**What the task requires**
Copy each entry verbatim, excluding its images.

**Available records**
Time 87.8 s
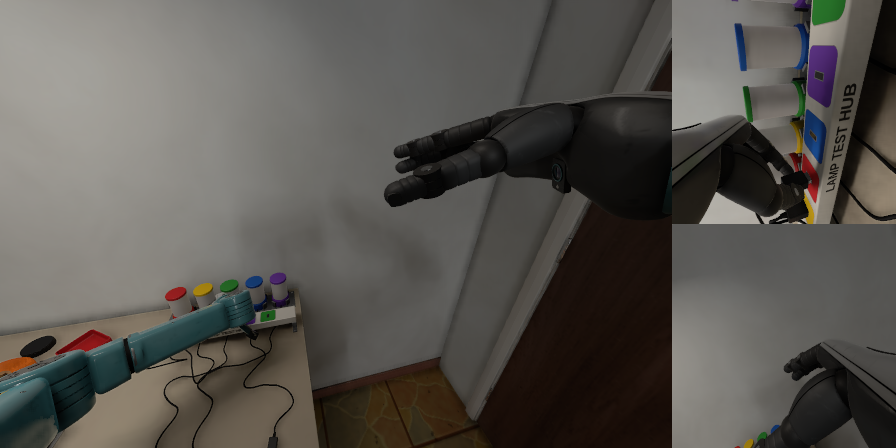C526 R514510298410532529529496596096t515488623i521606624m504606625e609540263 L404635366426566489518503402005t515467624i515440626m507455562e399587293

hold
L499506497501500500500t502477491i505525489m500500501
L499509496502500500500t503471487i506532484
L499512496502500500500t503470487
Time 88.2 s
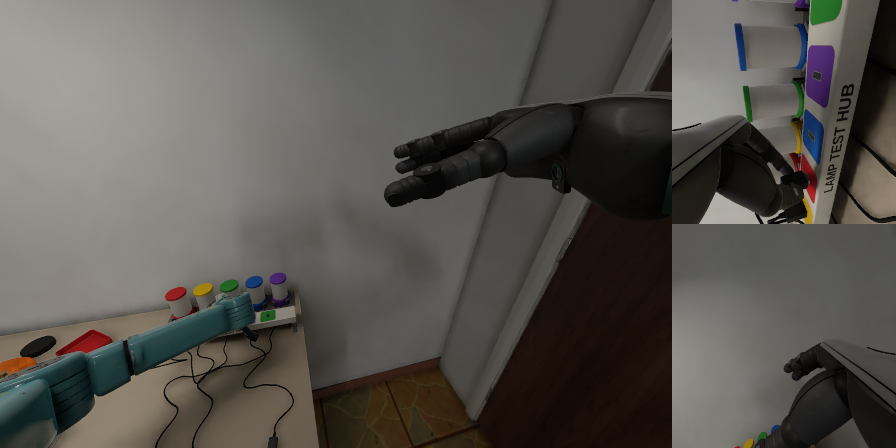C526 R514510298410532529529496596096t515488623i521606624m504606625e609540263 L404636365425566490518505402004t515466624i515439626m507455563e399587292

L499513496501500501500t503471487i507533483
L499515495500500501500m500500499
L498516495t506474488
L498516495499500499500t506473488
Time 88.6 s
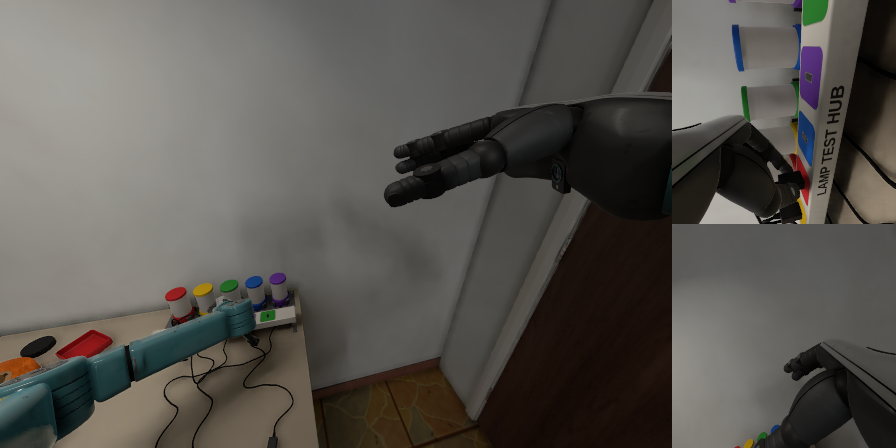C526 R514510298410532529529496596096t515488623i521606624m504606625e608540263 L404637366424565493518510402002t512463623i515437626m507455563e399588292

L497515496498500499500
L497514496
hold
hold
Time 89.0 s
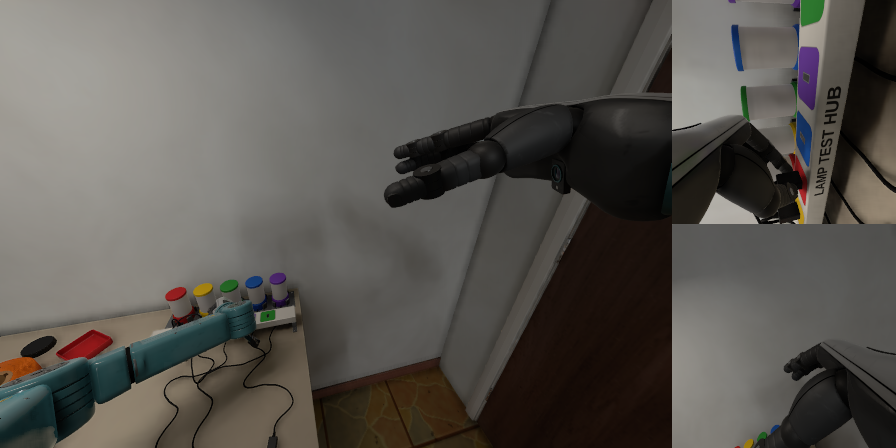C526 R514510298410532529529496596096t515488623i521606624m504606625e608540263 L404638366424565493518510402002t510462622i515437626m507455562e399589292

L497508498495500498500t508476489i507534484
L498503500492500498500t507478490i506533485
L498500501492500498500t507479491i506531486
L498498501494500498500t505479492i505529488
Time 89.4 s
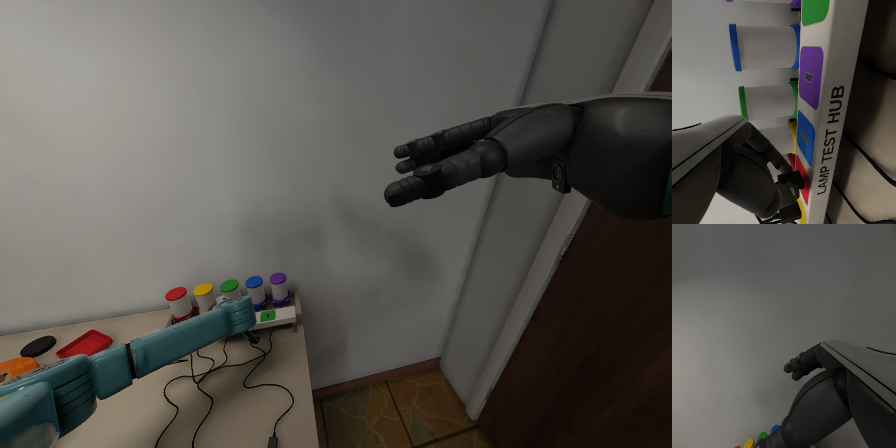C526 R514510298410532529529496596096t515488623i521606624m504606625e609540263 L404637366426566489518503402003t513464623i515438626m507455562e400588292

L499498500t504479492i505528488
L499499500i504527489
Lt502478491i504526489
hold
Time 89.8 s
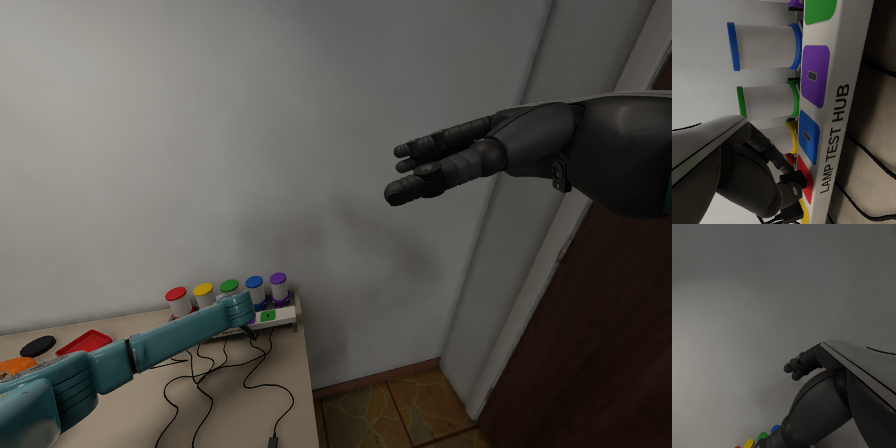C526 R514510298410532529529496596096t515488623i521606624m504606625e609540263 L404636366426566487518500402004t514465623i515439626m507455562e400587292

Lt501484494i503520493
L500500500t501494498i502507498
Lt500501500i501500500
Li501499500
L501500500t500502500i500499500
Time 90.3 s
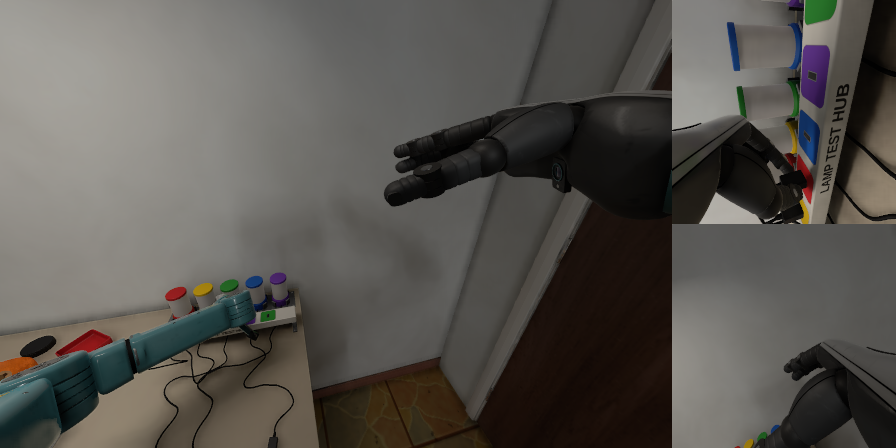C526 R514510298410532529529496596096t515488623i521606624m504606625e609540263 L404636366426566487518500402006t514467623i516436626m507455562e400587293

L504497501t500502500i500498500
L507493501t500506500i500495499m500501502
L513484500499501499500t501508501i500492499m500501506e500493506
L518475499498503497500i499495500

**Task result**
Time 87.8 s
C526 R514510298410532529529496596096t515488623i521606624m504606625e609540263 L404635366426566489518503402005t515467624i515440626m507455562e399587293

hold
L499506497501500500500t502477491i505525489m500500501
L499509496502500500500t503471487i506532484
L499512496502500500500t503470487
Time 88.2 s
C526 R514510298410532529529496596096t515488623i521606624m504606625e609540263 L404636365425566490518505402004t515466624i515439626m507455563e399587292

L499513496501500501500t503471487i507533483
L499515495500500501500m500500499
L498516495t506474488
L498516495499500499500t506473488
Time 88.6 s
C526 R514510298410532529529496596096t515488623i521606624m504606625e608540263 L404637366424565493518510402002t512463623i515437626m507455563e399588292

L497515496498500499500
L497514496
hold
hold
Time 89.0 s
C526 R514510298410532529529496596096t515488623i521606624m504606625e608540263 L404638366424565493518510402002t510462622i515437626m507455562e399589292

L497508498495500498500t508476489i507534484
L498503500492500498500t507478490i506533485
L498500501492500498500t507479491i506531486
L498498501494500498500t505479492i505529488
Time 89.4 s
C526 R514510298410532529529496596096t515488623i521606624m504606625e609540263 L404637366426566489518503402003t513464623i515438626m507455562e400588292

L499498500t504479492i505528488
L499499500i504527489
Lt502478491i504526489
hold
Time 89.8 s
C526 R514510298410532529529496596096t515488623i521606624m504606625e609540263 L404636366426566487518500402004t514465623i515439626m507455562e400587292

Lt501484494i503520493
L500500500t501494498i502507498
Lt500501500i501500500
Li501499500
L501500500t500502500i500499500
Time 90.3 s
C526 R514510298410532529529496596096t515488623i521606624m504606625e609540263 L404636366426566487518500402006t514467623i516436626m507455562e400587293

L504497501t500502500i500498500
L507493501t500506500i500495499m500501502
L513484500499501499500t501508501i500492499m500501506e500493506
L518475499498503497500i499495500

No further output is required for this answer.